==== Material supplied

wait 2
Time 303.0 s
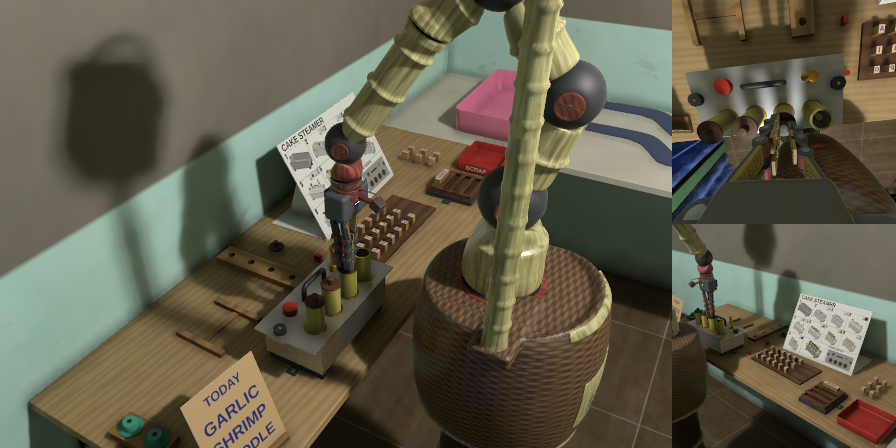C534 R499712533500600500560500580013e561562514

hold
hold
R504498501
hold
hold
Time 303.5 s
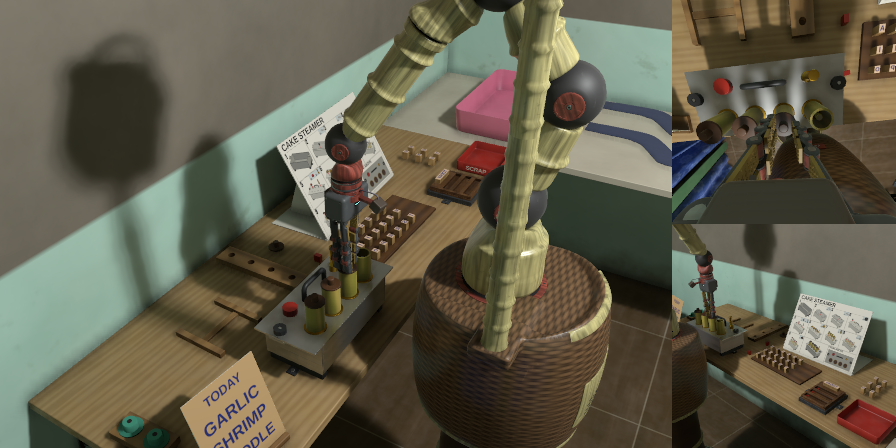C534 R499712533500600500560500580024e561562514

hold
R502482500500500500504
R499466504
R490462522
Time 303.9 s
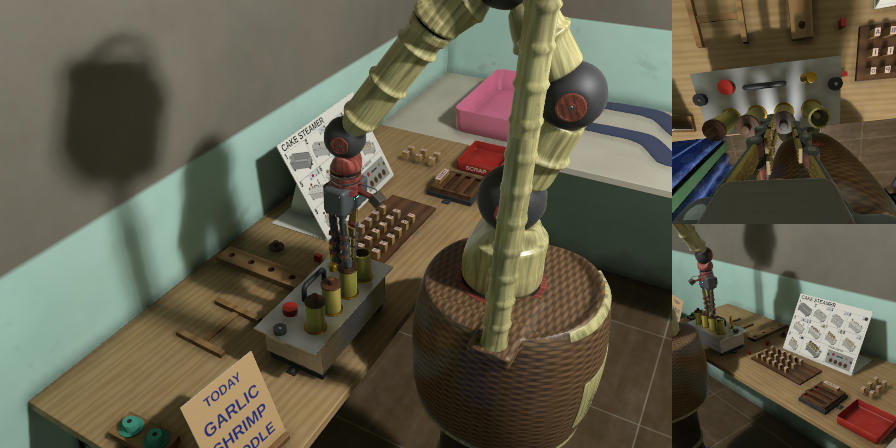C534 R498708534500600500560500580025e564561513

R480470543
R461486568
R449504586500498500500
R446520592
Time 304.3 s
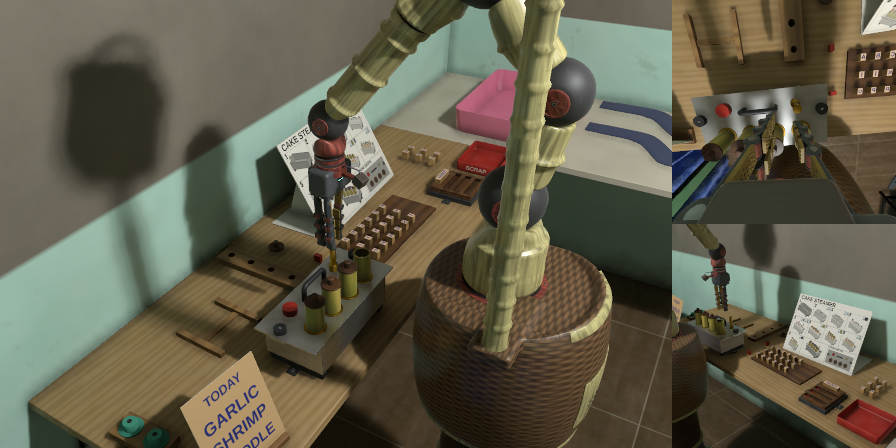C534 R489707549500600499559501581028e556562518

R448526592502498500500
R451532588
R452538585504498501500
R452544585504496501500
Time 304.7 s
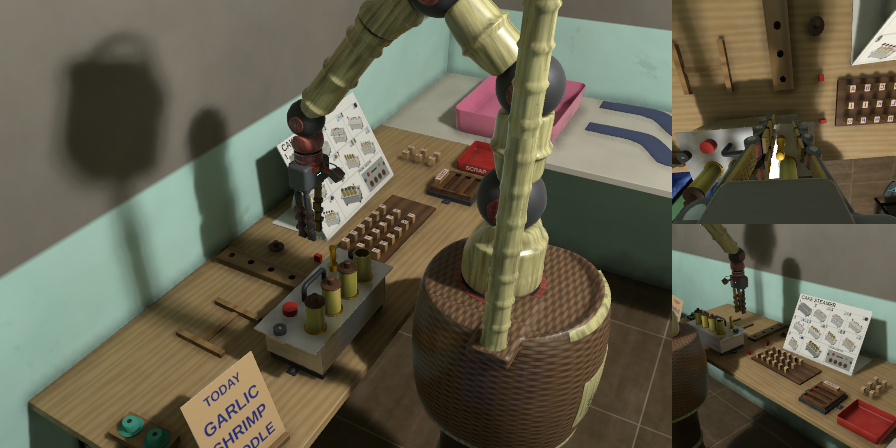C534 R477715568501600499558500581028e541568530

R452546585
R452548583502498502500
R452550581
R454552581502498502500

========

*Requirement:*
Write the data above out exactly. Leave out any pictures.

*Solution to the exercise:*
wait 2
Time 303.0 s
C534 R499712533500600500560500580013e561562514

hold
hold
R504498501
hold
hold
Time 303.5 s
C534 R499712533500600500560500580024e561562514

hold
R502482500500500500504
R499466504
R490462522
Time 303.9 s
C534 R498708534500600500560500580025e564561513

R480470543
R461486568
R449504586500498500500
R446520592
Time 304.3 s
C534 R489707549500600499559501581028e556562518

R448526592502498500500
R451532588
R452538585504498501500
R452544585504496501500
Time 304.7 s
C534 R477715568501600499558500581028e541568530

R452546585
R452548583502498502500
R452550581
R454552581502498502500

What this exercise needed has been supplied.